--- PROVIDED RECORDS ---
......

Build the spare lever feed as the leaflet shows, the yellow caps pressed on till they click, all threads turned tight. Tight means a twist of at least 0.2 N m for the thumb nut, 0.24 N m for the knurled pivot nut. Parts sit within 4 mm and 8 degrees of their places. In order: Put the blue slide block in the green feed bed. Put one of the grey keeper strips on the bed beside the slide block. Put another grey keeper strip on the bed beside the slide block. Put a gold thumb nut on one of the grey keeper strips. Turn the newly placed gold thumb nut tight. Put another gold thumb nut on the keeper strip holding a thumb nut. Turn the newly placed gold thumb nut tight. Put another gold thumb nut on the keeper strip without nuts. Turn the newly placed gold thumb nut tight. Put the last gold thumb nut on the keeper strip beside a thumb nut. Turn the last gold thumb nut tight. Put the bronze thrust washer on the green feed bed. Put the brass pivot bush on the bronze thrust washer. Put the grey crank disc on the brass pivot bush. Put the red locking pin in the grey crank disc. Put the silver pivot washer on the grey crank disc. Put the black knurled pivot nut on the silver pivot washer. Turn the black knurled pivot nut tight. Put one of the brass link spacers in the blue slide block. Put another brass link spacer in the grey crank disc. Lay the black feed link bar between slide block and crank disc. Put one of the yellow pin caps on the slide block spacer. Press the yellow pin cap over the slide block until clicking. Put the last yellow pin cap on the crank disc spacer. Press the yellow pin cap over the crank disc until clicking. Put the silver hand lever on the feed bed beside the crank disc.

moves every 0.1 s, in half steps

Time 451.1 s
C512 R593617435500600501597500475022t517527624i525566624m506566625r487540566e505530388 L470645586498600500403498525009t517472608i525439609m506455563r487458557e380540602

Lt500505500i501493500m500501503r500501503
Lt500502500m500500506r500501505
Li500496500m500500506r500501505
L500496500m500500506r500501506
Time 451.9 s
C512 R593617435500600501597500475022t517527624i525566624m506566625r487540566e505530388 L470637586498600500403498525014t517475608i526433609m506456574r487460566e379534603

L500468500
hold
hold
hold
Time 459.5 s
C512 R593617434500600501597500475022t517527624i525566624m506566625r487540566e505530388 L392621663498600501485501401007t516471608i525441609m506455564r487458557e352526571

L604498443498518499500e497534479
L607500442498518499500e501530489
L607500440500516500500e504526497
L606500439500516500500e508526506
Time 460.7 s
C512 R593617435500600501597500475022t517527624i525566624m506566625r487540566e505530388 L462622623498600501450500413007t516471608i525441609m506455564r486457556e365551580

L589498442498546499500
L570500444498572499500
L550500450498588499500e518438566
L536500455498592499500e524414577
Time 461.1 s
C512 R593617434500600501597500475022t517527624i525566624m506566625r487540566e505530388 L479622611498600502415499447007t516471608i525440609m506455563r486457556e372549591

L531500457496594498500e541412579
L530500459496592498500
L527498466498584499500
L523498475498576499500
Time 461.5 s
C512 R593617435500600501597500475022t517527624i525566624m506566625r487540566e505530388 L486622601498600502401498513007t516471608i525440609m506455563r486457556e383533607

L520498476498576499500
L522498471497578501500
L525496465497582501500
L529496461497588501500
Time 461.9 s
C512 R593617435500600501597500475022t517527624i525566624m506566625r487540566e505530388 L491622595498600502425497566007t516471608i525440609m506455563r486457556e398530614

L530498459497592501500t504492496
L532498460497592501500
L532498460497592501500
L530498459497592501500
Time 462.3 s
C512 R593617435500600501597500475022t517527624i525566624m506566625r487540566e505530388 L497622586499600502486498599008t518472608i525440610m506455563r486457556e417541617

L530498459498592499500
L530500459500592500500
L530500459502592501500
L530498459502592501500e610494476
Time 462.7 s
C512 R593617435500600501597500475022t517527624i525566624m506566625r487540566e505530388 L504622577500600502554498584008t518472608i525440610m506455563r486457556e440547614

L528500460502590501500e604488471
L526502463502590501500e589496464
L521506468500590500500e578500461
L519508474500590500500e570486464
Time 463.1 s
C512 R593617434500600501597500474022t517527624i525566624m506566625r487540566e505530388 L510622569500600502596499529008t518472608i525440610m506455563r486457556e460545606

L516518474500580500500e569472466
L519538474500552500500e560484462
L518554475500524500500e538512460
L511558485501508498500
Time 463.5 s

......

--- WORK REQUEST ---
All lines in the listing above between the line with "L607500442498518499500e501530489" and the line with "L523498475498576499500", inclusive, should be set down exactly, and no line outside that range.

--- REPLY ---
L607500442498518499500e501530489
L607500440500516500500e504526497
L606500439500516500500e508526506
Time 460.7 s
C512 R593617435500600501597500475022t517527624i525566624m506566625r487540566e505530388 L462622623498600501450500413007t516471608i525441609m506455564r486457556e365551580

L589498442498546499500
L570500444498572499500
L550500450498588499500e518438566
L536500455498592499500e524414577
Time 461.1 s
C512 R593617434500600501597500475022t517527624i525566624m506566625r487540566e505530388 L479622611498600502415499447007t516471608i525440609m506455563r486457556e372549591

L531500457496594498500e541412579
L530500459496592498500
L527498466498584499500
L523498475498576499500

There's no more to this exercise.